When Kate had gone, Alix lay with her eyes tight shut and her head throbbing, and tried to go to sleep, so that she need no longer make her brain ache with keeping things out. But she could not go to sleep. And she could not, in the silence and dark, keep things out; not Paul; nor the war; nor Basil; nor Evie.
At last Evie came. Alix, feigning sleep, lay with tight-shut eyes, face to the wall. Every movement of Evie, undressing in her frightful loveliness, was horribly clear. Alix was afraid Evie, in passing her bed, would brush against her, and that she would have to scream. If only Evie would get to bed and to sleep.
Evie, after her undressing and washing, knelt in prayer for thirty seconds (what was Evie's God, who should say? One cannot tell with people like Evie, or see into their minds), then took her loveliness to bed and fell sweetly asleep.
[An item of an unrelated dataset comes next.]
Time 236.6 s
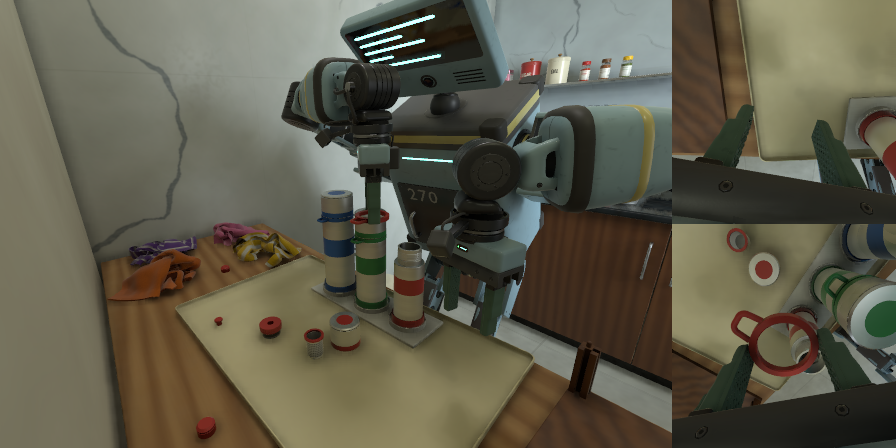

Alix knew from her breathing that she slept; then she unclenched her hands and relaxed her body and cried.
CHAPTER XI
ALIX AND EVIE
1
Basil had Evie on the brain. He liked her enormously. He was glad he had a month's more leave. He took to meeting her after she came out from her hat shop and seeing her home. They spent Saturday afternoons together.
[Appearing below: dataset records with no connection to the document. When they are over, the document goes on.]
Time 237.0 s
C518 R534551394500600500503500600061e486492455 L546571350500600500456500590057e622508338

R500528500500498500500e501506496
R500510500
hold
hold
Alix saw them parting one Saturday evening, as she came home. Spring Hill was dim and quiet, and they stood by the door into the Park, on the opposite side of the road to Violette, chaffing and saying good-bye. Alix saw Basil suddenly kiss Evie. It might be the first time: in that case it would be an event for them both, and thrilling. Or it might be not the first time at all: in that case it would be a habit, and jolly.